First Search for Low-Frequency CH with a Square Kilometre Array Precursor Telescope

TL;DR

This study conducted a pilot interferometric search for low-frequency CH hyperfine transitions in RCW 38 using ASKAP, setting upper limits on the column density but not detecting the signal, advancing radio observations of interstellar molecules.

Contribution

First interferometric search for low-frequency CH hyperfine transitions with ASKAP, providing new sensitivity limits and demonstrating the environment's radio quietness for future studies.

Findings

No detection of CH at 724.7883 MHz in RCW 38.

Achieved a 5-hour sensitivity limit of 0.09 Jy.

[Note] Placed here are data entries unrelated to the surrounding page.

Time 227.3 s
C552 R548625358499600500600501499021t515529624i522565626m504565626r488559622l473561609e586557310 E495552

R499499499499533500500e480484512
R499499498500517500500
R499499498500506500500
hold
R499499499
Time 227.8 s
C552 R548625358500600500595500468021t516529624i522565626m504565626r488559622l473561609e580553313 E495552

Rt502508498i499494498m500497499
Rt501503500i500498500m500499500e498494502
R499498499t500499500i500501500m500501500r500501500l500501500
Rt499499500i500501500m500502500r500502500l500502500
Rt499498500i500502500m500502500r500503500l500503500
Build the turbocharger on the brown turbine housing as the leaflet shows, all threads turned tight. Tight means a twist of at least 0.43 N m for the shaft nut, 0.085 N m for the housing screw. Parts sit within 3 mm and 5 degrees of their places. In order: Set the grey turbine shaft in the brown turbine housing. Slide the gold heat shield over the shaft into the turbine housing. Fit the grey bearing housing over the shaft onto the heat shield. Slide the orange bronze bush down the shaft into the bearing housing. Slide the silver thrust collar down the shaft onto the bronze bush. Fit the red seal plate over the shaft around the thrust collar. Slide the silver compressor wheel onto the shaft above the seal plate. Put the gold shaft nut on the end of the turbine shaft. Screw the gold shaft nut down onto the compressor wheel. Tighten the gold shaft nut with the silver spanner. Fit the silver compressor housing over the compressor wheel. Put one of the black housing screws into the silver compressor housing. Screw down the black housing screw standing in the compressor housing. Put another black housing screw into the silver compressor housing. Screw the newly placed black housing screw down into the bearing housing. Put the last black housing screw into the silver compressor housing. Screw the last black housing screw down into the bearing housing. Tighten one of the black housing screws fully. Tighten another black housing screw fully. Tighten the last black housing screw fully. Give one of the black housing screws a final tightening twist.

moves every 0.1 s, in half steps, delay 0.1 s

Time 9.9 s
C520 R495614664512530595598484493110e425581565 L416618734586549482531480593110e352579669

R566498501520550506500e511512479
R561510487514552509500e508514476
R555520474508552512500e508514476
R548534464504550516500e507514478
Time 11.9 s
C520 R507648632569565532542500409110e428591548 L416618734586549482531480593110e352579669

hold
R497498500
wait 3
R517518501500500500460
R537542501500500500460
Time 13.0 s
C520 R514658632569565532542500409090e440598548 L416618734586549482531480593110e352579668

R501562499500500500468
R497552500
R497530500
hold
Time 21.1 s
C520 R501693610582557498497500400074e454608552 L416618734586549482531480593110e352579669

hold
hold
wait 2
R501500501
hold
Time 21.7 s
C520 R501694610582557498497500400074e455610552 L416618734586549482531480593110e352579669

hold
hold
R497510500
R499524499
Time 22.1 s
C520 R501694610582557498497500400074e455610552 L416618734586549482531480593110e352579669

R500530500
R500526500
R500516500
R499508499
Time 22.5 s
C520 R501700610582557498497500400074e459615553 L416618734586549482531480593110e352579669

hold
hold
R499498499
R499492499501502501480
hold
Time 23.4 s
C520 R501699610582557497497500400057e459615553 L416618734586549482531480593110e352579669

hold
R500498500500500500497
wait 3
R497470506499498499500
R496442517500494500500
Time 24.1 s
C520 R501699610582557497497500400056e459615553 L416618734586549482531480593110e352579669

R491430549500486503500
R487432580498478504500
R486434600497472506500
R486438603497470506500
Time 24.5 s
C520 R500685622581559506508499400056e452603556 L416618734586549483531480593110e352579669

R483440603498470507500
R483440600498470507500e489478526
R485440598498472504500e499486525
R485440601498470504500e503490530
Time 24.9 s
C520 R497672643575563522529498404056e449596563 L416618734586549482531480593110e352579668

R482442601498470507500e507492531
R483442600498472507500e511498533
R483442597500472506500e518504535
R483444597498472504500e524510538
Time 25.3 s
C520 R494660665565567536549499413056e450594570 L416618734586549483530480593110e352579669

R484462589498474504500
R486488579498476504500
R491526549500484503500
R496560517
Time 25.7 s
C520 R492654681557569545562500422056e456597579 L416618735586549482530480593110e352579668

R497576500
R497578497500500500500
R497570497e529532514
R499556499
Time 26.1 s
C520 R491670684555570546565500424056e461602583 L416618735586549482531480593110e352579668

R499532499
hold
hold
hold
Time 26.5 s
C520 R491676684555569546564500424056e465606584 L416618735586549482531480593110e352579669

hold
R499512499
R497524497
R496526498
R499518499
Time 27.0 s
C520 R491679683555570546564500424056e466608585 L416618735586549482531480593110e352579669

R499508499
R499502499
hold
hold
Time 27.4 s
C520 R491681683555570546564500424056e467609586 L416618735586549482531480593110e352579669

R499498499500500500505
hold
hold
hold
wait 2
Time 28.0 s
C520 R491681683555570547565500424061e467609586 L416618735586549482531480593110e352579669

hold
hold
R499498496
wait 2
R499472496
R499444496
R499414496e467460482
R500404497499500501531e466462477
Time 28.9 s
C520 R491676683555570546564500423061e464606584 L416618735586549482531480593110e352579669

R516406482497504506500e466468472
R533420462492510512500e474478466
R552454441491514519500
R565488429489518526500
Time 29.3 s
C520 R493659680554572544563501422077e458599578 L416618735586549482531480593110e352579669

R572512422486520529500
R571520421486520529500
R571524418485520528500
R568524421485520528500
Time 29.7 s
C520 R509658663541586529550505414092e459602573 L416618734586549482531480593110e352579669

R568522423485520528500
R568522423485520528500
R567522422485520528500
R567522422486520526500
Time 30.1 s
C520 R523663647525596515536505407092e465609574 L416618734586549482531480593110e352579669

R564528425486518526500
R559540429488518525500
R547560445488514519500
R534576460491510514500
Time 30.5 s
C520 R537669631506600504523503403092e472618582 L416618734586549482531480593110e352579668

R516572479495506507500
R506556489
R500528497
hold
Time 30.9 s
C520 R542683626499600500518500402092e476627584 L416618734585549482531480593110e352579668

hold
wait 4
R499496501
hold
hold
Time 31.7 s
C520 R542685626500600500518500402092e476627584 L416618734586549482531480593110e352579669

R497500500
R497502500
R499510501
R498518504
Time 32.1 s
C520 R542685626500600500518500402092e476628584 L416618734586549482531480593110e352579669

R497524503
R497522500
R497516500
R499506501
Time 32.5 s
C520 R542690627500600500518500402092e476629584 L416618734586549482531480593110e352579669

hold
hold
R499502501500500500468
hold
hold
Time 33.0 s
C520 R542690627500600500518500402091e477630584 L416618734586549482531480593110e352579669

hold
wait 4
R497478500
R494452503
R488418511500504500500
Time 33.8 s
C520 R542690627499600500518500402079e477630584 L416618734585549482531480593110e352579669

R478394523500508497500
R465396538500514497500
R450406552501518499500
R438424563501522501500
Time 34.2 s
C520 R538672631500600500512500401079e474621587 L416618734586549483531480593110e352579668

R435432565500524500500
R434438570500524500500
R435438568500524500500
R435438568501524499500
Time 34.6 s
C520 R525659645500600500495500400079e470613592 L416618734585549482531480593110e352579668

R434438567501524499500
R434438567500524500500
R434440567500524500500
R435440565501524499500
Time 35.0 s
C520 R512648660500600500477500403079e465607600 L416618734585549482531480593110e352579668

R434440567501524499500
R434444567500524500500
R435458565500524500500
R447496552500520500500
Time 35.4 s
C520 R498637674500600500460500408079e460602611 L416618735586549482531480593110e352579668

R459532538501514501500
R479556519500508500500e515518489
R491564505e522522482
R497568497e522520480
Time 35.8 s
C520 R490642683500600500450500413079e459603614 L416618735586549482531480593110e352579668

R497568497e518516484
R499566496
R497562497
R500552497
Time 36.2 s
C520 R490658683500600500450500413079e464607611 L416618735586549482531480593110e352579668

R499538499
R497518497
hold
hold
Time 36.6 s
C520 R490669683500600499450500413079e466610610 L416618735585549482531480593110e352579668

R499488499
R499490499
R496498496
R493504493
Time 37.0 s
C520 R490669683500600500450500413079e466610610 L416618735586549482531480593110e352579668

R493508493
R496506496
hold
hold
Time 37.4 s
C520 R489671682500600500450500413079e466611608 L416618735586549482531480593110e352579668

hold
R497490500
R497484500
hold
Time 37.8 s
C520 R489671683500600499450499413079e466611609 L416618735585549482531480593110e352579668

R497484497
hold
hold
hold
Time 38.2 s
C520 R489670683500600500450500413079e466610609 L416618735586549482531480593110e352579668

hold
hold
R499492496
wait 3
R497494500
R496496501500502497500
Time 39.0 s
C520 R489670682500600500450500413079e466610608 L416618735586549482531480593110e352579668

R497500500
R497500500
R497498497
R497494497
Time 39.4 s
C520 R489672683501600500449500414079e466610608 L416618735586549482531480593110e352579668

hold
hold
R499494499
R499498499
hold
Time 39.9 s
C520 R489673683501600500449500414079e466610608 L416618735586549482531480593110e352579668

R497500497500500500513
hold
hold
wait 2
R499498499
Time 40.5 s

Set upper limits on CH column density in emission and absorption.

Abstract

The diatomic free radical methylidyne (CH) is an important tracer of the interstellar medium and the study of it was critical to our earliest understanding of star formation. Although it is detectable across the electromagnetic spectrum, observations at radio frequencies allow for a study of the kinematics of the diffuse and dense gas in regions of new star formation. There are only two published (single-dish) detections of the low-frequency hyperfine transitions between 700 and 725 MHz, despite the precise frequencies being known. These low-frequency transitions are of particular interest as they are shown in laboratory experiments to be more sensitive to magnetic fields than their high-frequency counterparts (with more pronounced Zeeman splitting). In this work we take advantage of the radio quiet environment and increased resolution of the Australian Square Kilometre Array Pathfinder (ASKAP) over previous searches to make a pilot interferometric search for CH at 724.7883 MHz (the strongest of the hyperfine transitions) in RCW 38. We found the band is clean of radio frequency interference, but we did not detect the signal from this transition to a five sigma sensitivity limit of 0.09 Jy, which corresponds to a total column density upper limit of 1.9x10^18cm^-2 for emission and 1.3x10^14cm^-2 for absorption with an optical depth limit of 0.95. Achieved within 5 hrs of integration, this column density sensitivity should have been adequate to detect the emission or absorption in RCW 38, if it had similar properties to the only previous reported detections in W51.